The average number of connections for a user is 3.68 or in other words, on average (based upon this dataset), each user knows 3.68 other users.

Our graph density is very low; meaning the number of potential connections is much higher than the actual connections.  In this case, based upon the number of vertices (nodes) in our graph, the maximum number of connections (edges) is 167,490,753.  Our graph has 67,382 edges so this user base is not very well connected when compared to the potential. 

It is to be expected, especially in large corporations, that not every employee communicates with every other employee, but this information, shown over time and associated with other events like leadership training and culture changes, can be a good indicator of how well corporate changes are accepted.

The final data points involve the indexed degrees vector.  This array of data shows the number of nodes associated with each degree of connection (or edges).  For example, there are 11,829 nodes with only one edge connecting it to another node.  Starting at 0, each position of the array is the number of edge connections; so 2,033 nodes have 2 connections, 952 have 3 connections, etc.  

By looking at this data we can see many nodes deeper in the list with a high number of connections, these could be valid, highly connected users, or these could indicate system email accounts or departmental accounts used for communicating to large groups.

From Address - To Address Graph Details

Using graph techniques we can dig deeper into the network to determine which users could be ranked “influential” or “leaders” and use this information to classify each data sample for supervised learning later in the modeling process. 

The graph can also be used to identify anomalies that may have slipped through the filtering process. 

Correlation and Multicollinearity

It’s a little early in the process to check correlation and multicollinearity since we have not identified our target labels yet, but it may still be helpful to understand how some of our features are related and potentially remove those that are redundant or likely to interfere with model inference.  Machine learning regularization techniques minimize multicollinearity to some degree, but I still check for extreme situations or opportunities to remove features and reduce compute time.

To perform this test we will generate a correlation matrix and use a technique called variance inflation factor to determine how our features relate and which features may have a negative influence on model training.

For this stage in the data pipeline, the features at hand include “day of the week”, “hour of day”, “month”, the “outside hours” boolean, the email “source” and the “forwarded” boolean.  Some of our data is not in numeric form so we’ll need to perform a quick transform to classify the non-numeric values before calculating.

Variance Inflation Factor.

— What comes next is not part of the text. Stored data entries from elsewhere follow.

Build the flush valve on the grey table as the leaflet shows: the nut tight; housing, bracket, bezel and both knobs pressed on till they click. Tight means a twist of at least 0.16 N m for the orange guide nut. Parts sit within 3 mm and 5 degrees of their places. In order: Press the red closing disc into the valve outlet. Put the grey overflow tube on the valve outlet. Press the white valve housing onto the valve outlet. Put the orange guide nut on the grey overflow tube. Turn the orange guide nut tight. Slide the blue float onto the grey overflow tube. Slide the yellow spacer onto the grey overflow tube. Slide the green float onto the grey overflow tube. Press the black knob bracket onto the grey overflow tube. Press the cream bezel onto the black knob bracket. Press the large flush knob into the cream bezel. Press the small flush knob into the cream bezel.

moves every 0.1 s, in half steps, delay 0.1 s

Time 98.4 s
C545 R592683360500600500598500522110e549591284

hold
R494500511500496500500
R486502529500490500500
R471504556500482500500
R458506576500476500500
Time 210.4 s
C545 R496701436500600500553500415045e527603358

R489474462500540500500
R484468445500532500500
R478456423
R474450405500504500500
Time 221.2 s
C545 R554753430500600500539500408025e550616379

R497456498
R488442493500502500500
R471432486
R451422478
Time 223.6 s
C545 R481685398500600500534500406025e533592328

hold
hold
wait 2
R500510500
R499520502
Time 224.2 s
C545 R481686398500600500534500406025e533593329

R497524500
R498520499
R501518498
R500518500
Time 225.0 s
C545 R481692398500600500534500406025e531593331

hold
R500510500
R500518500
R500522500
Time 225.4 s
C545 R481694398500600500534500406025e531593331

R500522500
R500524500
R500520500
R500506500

The first calculation we will perform is VIF or variance inflation factor.  VIF determines the level of “influence” a particular feature has with relation to other features.  The higher the inflation factor the more correlated the feature will be with at least one other feature.   Very high outcomes (i.e. the values are relative, but a general rule is greater than 10.0) are cause for further investigation to determine if the relationship will affect modeling later in the process.  Correcting these occurrences involves removing one of the offending features or making adjustments to separate the relationship.

The test results for this dataset show low collinearity, so at this point I will not need to make any adjustments.

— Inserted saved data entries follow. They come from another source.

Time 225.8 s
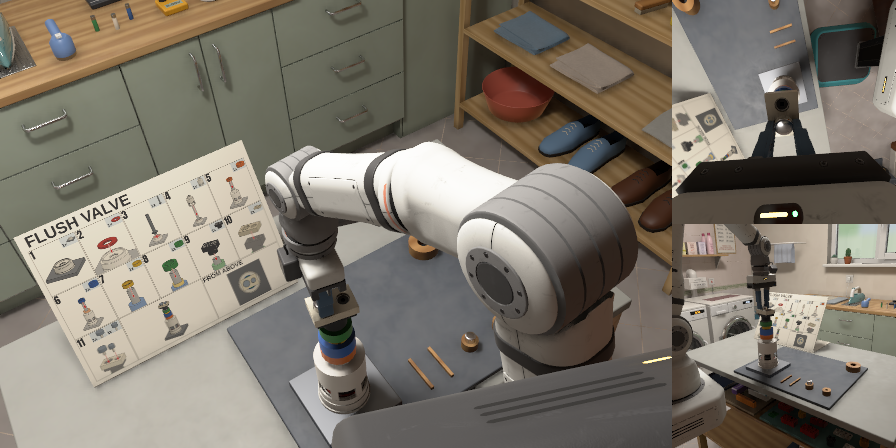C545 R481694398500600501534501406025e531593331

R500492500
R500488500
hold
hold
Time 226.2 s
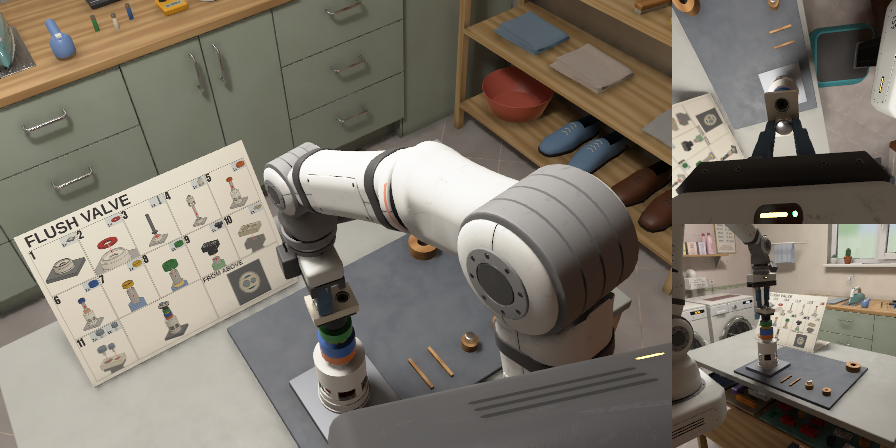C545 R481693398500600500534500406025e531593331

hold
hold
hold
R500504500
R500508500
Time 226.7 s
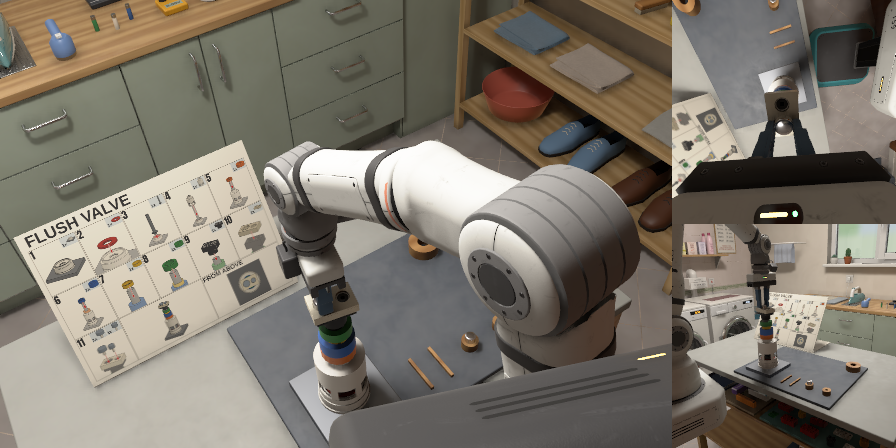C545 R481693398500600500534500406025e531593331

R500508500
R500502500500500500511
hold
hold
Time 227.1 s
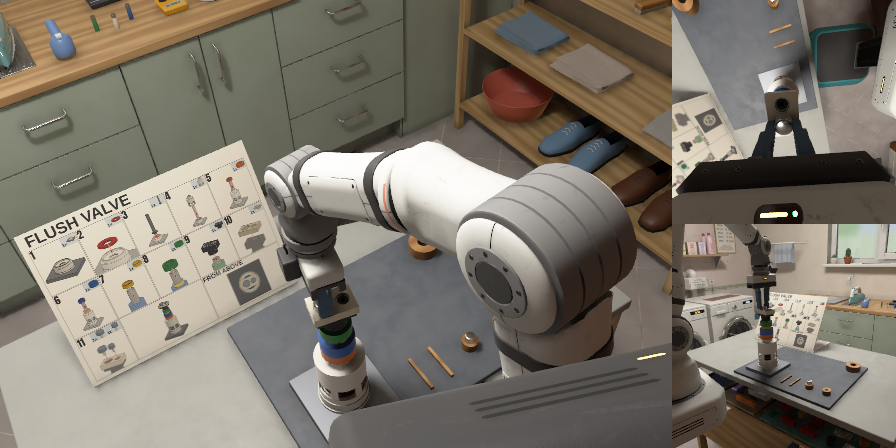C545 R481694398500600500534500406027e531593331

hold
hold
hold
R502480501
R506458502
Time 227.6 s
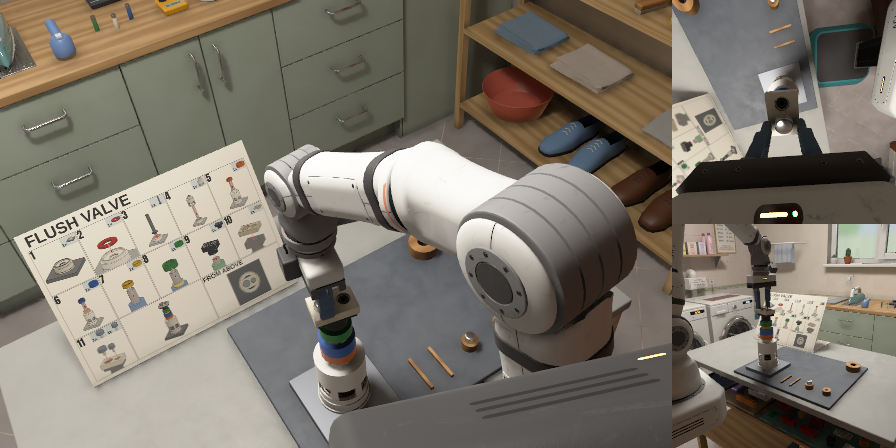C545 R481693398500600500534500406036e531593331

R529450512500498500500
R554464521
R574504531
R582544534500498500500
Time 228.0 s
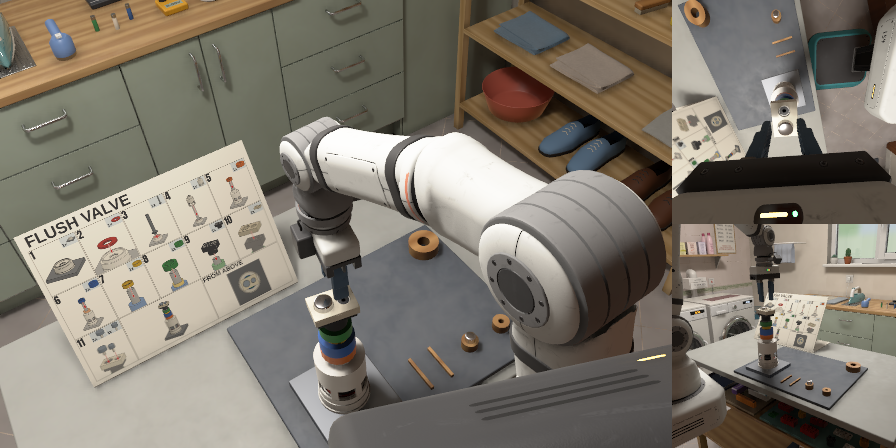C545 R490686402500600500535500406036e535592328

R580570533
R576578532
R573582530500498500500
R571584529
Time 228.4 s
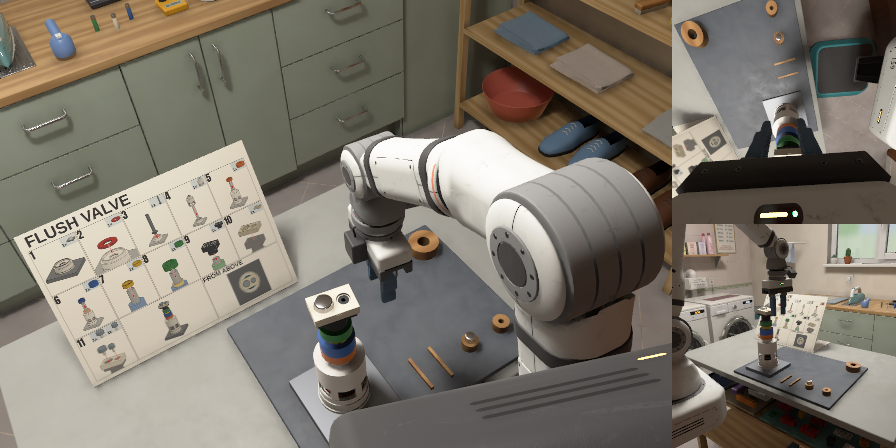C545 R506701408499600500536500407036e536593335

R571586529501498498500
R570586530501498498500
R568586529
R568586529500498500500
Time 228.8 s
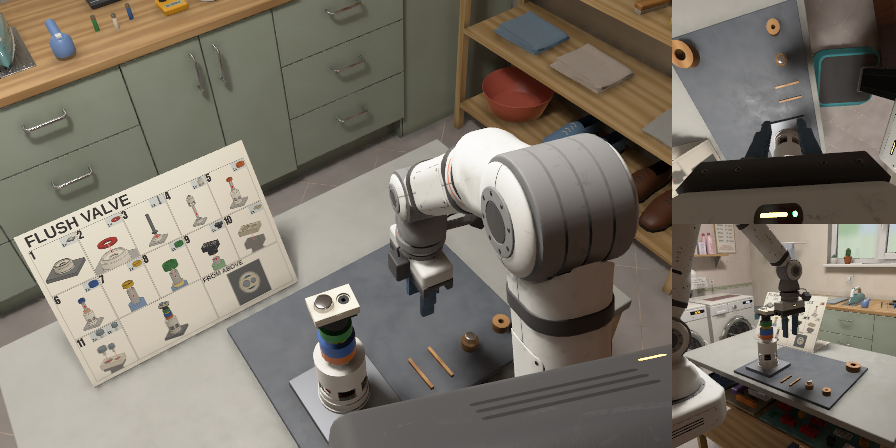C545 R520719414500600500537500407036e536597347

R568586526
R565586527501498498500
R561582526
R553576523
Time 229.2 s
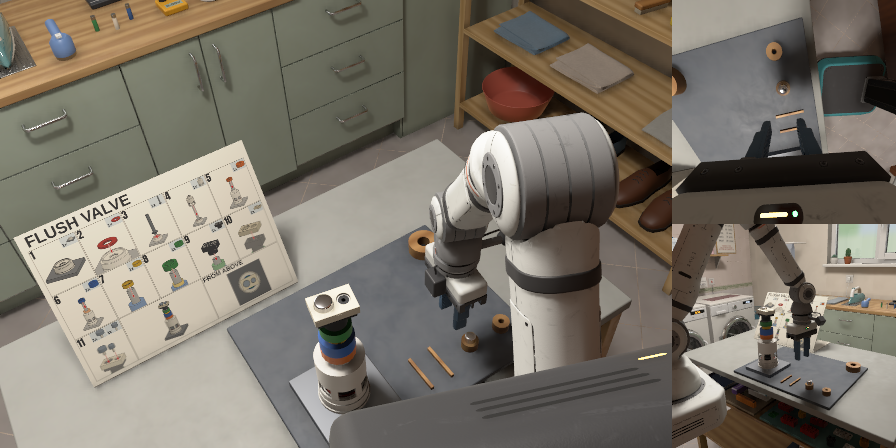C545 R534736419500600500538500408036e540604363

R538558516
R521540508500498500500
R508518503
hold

Variance Inflation Factor and Correlation Matrix

The correlation matrix shows us similar information as the VIF.  Positive values represent a relationship between the variables where both increase relative to positive change in either variable.  Negative values represent the reverse condition where an increase in one variable represents a decline in the other (and visa versa).  The larger/smaller the values the more sensitive the relationship.  Values close to zero signify the least amount of correlation.

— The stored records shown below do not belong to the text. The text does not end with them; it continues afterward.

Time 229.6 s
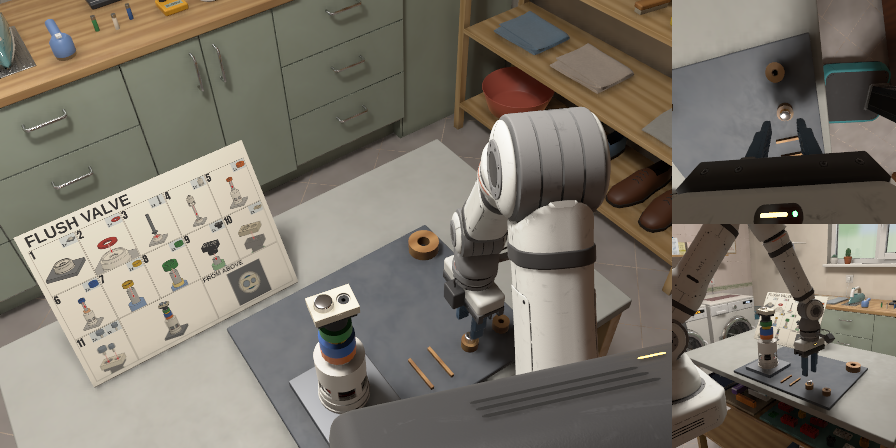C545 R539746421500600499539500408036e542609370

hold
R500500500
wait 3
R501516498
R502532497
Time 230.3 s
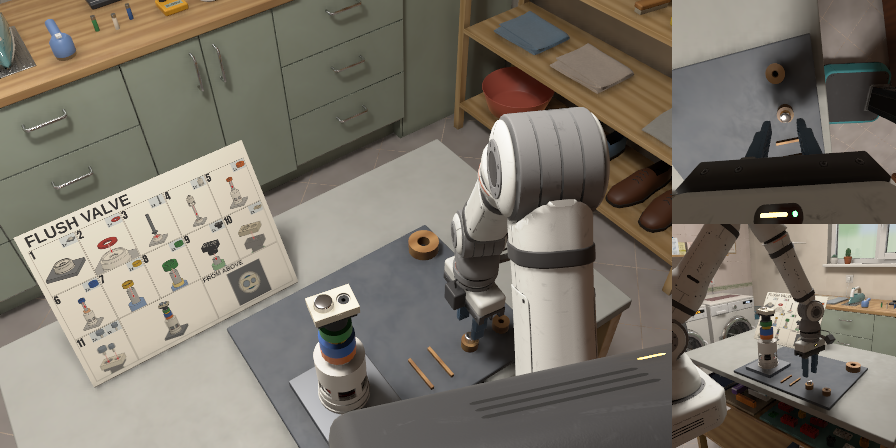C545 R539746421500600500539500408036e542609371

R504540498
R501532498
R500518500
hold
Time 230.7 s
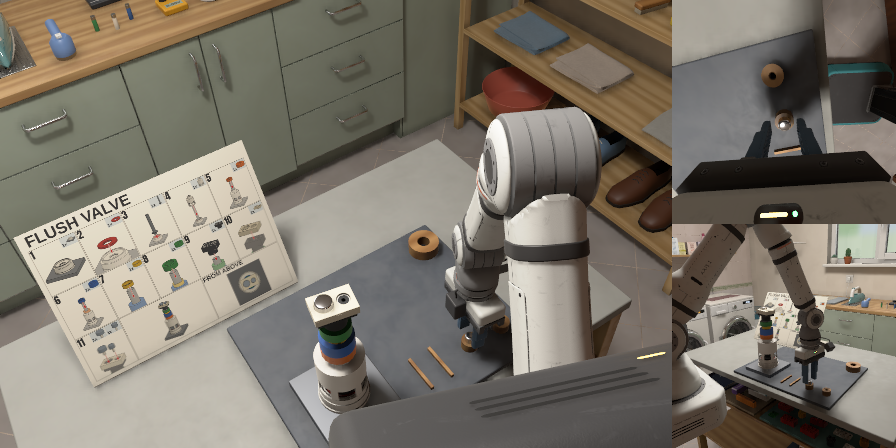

Based upon this dataset, none of the features have a strong correlation.  There is a mild relationship between “hour of day”, “outside hours” and “source”.  This can be interpreted several ways, but I believe it makes sense that certain email actions may occur differently throughout the day.  Early in the day there may be more original emails drafted and sent versus later in the day when more emails are being responded too.

Heatmaps. Another way to look at correlation is through a visual heatmap.  The image below shows a simple matrix of the relationships along with a handy color gradient to easily gauge where variables have the most extreme influence.

Correlation Heatmap

Conclusion

This article focused on the initial analysis of the Enron email repository to determine the steps that may be needed to further clean the data before building the supervised training set.

Several techniques were used, including basic summation, frequency distributions, variance inflation factoring, correlation matrices, graphing networks and visualizations.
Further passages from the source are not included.